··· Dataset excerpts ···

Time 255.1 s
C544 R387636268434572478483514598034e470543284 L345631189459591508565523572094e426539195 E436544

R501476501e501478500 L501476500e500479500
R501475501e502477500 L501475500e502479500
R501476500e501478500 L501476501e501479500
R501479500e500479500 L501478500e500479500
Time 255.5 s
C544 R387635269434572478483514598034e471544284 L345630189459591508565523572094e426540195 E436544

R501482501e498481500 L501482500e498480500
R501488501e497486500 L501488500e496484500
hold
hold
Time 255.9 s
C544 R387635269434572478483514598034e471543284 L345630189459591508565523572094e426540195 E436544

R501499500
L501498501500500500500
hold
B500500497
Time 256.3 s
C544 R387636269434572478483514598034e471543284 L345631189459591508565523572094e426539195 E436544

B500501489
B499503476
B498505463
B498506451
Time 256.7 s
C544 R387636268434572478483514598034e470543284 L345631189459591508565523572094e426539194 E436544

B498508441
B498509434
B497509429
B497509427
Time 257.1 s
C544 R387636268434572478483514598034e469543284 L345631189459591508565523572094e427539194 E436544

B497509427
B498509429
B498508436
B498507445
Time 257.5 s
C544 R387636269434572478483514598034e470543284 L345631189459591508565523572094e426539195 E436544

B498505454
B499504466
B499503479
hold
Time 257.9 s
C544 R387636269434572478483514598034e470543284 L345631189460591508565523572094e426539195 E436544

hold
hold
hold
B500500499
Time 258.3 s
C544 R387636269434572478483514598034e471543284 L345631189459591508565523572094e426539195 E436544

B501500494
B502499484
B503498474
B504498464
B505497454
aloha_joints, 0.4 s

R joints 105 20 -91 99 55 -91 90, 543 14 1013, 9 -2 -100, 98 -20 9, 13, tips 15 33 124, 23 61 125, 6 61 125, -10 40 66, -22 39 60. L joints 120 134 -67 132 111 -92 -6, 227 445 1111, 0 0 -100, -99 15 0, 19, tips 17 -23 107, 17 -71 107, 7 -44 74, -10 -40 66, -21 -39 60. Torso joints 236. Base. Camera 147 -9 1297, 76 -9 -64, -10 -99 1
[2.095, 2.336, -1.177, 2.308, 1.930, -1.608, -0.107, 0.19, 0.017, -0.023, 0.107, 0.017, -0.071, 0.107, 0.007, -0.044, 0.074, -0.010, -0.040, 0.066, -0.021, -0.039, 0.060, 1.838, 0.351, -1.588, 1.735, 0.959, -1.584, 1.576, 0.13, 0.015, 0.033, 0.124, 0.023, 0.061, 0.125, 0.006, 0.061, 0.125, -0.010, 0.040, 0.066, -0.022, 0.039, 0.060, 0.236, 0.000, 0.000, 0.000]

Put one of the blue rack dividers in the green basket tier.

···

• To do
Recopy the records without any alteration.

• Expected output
Time 255.1 s
C544 R387636268434572478483514598034e470543284 L345631189459591508565523572094e426539195 E436544

R501476501e501478500 L501476500e500479500
R501475501e502477500 L501475500e502479500
R501476500e501478500 L501476501e501479500
R501479500e500479500 L501478500e500479500
Time 255.5 s
C544 R387635269434572478483514598034e471544284 L345630189459591508565523572094e426540195 E436544

R501482501e498481500 L501482500e498480500
R501488501e497486500 L501488500e496484500
hold
hold
Time 255.9 s
C544 R387635269434572478483514598034e471543284 L345630189459591508565523572094e426540195 E436544

R501499500
L501498501500500500500
hold
B500500497
Time 256.3 s
C544 R387636269434572478483514598034e471543284 L345631189459591508565523572094e426539195 E436544

B500501489
B499503476
B498505463
B498506451
Time 256.7 s
C544 R387636268434572478483514598034e470543284 L345631189459591508565523572094e426539194 E436544

B498508441
B498509434
B497509429
B497509427
Time 257.1 s
C544 R387636268434572478483514598034e469543284 L345631189459591508565523572094e427539194 E436544

B497509427
B498509429
B498508436
B498507445
Time 257.5 s
C544 R387636269434572478483514598034e470543284 L345631189459591508565523572094e426539195 E436544

B498505454
B499504466
B499503479
hold
Time 257.9 s
C544 R387636269434572478483514598034e470543284 L345631189460591508565523572094e426539195 E436544

hold
hold
hold
B500500499
Time 258.3 s
C544 R387636269434572478483514598034e471543284 L345631189459591508565523572094e426539195 E436544

B501500494
B502499484
B503498474
B504498464
B505497454
aloha_joints, 0.4 s

R joints 105 20 -91 99 55 -91 90, 543 14 1013, 9 -2 -100, 98 -20 9, 13, tips 15 33 124, 23 61 125, 6 61 125, -10 40 66, -22 39 60. L joints 120 134 -67 132 111 -92 -6, 227 445 1111, 0 0 -100, -99 15 0, 19, tips 17 -23 107, 17 -71 107, 7 -44 74, -10 -40 66, -21 -39 60. Torso joints 236. Base. Camera 147 -9 1297, 76 -9 -64, -10 -99 1
[2.095, 2.336, -1.177, 2.308, 1.930, -1.608, -0.107, 0.19, 0.017, -0.023, 0.107, 0.017, -0.071, 0.107, 0.007, -0.044, 0.074, -0.010, -0.040, 0.066, -0.021, -0.039, 0.060, 1.838, 0.351, -1.588, 1.735, 0.959, -1.584, 1.576, 0.13, 0.015, 0.033, 0.124, 0.023, 0.061, 0.125, 0.006, 0.061, 0.125, -0.010, 0.040, 0.066, -0.022, 0.039, 0.060, 0.236, 0.000, 0.000, 0.000]

Put one of the blue rack dividers in the green basket tier.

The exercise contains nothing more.